Wednesday, April 18, 2007

Maybe that wasn't such a good idea

Our regular readers may recall one of our awards from April 2. Within that award, we decided that the practice in the Phillipines of submitting oneself to crucifixion in honor of Christ's own sacrifice just maybe wasn't the best idea. Then we wrapped it up with something pithy about Chuck Norris.

If only Chuck Norris could have been the last word. A good swift roundhouse kick would've taken care of this whole mess before people could've started saying things like, "We're going to nail you to a cross after you whip yourself bloody. What could possibly go wrong?"

Because, well, now we know what could possibly go wrong. And what could possibly go wrong is that one of the men could die from rabies, thereby possibly exposing all the rest to the disease. See, before they got hammered to some wood, and before they even flogged themselves with bamboo, they shared a knife to start the bleeding and the ripping of skin.

Since the announcement, over 100 people have received anti-rabies vaccines, in an attempt to keep them from actually coming down with the disease. Of course, with the amount of time rabies can remain dormant, the scare may not be over for another couple of years.

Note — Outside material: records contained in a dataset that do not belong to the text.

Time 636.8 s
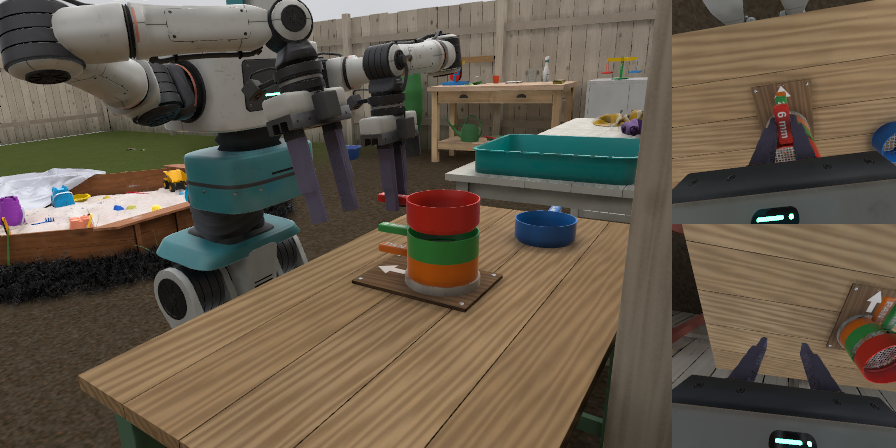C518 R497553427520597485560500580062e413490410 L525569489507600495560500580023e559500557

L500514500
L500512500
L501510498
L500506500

See, this is exactly why we here at the CSM prefer to use things like make-up and special effects when recreating the passion play, or anything else even half-way as bloody and painful. We're not big fans of pain, least of all pain inflicted on ourselves. Sure, we all like a little snark now and then, but physical pain is one of those lines that we just can't bring ourselves to cross. So when we first heard about people recreating the crucifixion, it boggled our minds a little.

Of course, even with the rabies scare, there's little indication that next year won't feature the same passion play, or some variant thereof. After all, the steps that they take to showcase their faith involve a certain level of fanaticism. And there's nothing fanatics like better than having an even higher risk for more pain and suffering.

Why couldn't they have just been a quiet group that drink their Kool-Aid, had some pudding, and went to sleep chasing after an improbable dream? Kind of like Don Quixote, with more barbituates.